Some differences between the manual and regmedint estimates are expected.
- The manual calculation relies on an IPW-based decomposition using fitted models that approximate counterfactual contrasts, while
regmedintuses fully parametric standardization, integrating over the outcome and mediator models at the chosen covariate profile. - IPW and parametric g-formula methods target the same estimands but use different estimating equations and weighting structures, so their results will not match exactly unless models are perfectly specified.
-
regmedintevaluates effects at the mean covariate vector rather than averaging over the full empirical covariate distribution, which can introduce small discrepancies compared with the manual implementation.

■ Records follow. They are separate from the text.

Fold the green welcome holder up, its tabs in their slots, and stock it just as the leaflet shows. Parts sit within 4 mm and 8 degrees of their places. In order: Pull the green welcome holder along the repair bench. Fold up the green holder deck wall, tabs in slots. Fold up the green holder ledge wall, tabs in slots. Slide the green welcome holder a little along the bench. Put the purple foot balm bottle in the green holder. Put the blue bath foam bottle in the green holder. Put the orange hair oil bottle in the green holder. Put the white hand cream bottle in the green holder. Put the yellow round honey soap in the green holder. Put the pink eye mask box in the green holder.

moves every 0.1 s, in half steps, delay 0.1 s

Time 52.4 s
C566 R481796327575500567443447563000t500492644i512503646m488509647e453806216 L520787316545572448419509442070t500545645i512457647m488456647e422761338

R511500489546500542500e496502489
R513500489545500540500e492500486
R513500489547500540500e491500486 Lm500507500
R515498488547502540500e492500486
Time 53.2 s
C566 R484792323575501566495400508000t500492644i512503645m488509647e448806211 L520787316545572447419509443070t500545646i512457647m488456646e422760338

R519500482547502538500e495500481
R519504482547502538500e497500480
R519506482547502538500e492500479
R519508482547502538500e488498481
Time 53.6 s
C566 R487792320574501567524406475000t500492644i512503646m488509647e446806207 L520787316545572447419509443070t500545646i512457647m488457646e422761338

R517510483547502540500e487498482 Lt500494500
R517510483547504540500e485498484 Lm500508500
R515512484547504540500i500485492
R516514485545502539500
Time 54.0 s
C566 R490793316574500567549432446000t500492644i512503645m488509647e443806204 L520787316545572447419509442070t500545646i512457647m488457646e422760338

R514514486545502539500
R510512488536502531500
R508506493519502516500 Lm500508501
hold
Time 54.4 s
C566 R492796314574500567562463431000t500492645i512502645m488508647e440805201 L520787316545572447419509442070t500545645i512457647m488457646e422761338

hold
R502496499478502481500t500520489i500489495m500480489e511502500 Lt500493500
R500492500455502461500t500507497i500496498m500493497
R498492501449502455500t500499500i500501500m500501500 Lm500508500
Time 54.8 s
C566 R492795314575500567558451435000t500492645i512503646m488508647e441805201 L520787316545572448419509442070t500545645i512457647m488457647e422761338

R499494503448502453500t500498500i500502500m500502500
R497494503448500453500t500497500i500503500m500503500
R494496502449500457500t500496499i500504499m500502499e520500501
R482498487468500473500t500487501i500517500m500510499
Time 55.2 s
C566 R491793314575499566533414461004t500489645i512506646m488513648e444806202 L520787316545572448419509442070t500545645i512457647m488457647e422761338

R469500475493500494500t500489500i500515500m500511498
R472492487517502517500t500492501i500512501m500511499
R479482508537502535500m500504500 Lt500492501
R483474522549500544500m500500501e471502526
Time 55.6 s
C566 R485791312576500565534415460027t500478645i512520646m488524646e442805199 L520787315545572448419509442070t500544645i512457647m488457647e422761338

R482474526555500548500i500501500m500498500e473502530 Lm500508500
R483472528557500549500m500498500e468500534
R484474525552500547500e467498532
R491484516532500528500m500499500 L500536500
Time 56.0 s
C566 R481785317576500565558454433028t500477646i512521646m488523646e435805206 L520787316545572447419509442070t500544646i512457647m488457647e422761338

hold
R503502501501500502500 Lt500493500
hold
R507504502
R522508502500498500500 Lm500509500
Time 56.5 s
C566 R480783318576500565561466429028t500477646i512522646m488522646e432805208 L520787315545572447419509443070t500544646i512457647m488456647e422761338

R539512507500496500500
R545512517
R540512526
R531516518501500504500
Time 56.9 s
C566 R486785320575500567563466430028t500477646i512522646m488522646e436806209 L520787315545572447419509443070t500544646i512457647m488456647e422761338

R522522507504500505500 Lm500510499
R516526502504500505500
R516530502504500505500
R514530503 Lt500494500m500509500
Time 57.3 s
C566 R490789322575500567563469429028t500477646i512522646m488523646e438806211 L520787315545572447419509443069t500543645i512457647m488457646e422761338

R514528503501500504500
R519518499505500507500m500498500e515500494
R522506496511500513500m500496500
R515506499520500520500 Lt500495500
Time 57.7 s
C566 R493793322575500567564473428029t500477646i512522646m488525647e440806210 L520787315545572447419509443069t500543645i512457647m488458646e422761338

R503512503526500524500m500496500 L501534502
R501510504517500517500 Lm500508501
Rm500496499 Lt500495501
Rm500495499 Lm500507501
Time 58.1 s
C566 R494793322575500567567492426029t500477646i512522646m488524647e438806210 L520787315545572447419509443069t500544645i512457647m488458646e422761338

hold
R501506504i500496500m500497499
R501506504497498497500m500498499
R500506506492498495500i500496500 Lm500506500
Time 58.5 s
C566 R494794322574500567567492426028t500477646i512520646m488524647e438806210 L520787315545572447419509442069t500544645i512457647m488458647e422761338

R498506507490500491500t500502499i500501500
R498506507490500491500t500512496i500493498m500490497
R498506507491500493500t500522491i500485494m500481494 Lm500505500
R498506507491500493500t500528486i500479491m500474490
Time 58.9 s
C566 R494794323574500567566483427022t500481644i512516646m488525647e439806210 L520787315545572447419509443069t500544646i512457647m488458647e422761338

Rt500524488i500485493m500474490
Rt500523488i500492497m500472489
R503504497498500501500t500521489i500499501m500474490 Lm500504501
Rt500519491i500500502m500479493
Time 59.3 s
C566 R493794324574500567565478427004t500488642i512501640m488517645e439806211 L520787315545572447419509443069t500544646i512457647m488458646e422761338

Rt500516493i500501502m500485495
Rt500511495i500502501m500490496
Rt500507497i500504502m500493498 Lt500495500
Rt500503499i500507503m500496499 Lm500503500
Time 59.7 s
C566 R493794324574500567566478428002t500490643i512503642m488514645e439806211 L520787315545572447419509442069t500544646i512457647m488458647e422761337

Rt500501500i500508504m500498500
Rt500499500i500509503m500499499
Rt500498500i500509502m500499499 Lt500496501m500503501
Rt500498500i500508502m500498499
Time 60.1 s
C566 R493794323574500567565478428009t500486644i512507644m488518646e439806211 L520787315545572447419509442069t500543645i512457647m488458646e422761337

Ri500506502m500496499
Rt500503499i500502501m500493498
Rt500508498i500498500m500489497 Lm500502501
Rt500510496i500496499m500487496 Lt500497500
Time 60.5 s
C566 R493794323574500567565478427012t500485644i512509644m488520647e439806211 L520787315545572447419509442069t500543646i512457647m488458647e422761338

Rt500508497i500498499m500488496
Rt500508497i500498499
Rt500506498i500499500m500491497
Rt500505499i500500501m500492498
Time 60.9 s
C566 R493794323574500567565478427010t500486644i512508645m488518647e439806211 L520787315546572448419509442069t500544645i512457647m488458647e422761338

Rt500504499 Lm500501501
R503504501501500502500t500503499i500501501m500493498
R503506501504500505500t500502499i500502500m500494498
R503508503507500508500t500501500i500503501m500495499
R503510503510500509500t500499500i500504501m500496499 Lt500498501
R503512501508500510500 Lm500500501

Because we intentionally ignore survey design features in both implementations, these results are meant primarily to illustrate the mediation mechanisms and the comparability between a manual implementation and a software package. For final substantive inference, survey design and sampling weights should be incorporated as described in the lecture notes.